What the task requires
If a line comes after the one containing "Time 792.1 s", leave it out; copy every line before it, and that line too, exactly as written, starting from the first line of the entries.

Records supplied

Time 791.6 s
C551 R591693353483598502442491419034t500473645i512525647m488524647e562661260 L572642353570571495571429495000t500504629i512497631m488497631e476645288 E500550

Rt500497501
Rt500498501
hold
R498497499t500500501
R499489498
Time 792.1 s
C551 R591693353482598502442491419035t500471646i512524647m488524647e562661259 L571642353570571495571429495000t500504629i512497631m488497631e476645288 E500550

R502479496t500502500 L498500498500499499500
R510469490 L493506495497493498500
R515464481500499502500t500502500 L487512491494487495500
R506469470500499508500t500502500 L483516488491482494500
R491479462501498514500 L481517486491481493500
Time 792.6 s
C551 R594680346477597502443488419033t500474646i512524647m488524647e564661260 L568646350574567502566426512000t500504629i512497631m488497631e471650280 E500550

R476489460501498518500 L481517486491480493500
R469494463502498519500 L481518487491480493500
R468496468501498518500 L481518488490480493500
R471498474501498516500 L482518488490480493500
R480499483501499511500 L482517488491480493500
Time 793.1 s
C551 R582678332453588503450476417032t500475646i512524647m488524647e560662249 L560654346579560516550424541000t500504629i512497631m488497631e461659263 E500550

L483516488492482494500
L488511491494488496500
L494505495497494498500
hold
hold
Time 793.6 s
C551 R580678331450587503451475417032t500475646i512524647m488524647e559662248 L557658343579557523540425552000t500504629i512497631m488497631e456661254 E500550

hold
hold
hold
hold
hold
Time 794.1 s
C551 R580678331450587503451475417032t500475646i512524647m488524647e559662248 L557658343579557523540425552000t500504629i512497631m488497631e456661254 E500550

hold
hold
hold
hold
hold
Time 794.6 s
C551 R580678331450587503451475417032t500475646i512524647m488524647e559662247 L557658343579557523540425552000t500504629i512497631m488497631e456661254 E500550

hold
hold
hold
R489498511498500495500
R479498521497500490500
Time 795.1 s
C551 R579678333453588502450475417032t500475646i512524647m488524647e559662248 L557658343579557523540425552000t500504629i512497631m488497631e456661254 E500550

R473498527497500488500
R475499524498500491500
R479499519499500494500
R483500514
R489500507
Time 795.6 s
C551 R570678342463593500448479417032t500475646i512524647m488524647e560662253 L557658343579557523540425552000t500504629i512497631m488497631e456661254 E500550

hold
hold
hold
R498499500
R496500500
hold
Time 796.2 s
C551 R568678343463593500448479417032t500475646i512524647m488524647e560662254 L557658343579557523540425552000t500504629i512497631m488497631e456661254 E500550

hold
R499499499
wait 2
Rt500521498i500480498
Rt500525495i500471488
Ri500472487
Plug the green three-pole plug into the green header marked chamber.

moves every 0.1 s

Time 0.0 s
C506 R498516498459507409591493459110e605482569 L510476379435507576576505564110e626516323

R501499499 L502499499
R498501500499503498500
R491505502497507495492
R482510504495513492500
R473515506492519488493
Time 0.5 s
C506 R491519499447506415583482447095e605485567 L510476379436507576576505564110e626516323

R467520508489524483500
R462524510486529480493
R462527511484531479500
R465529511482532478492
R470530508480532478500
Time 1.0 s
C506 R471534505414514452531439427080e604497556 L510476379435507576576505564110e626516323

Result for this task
Time 791.6 s
C551 R591693353483598502442491419034t500473645i512525647m488524647e562661260 L572642353570571495571429495000t500504629i512497631m488497631e476645288 E500550

Rt500497501
Rt500498501
hold
R498497499t500500501
R499489498
Time 792.1 s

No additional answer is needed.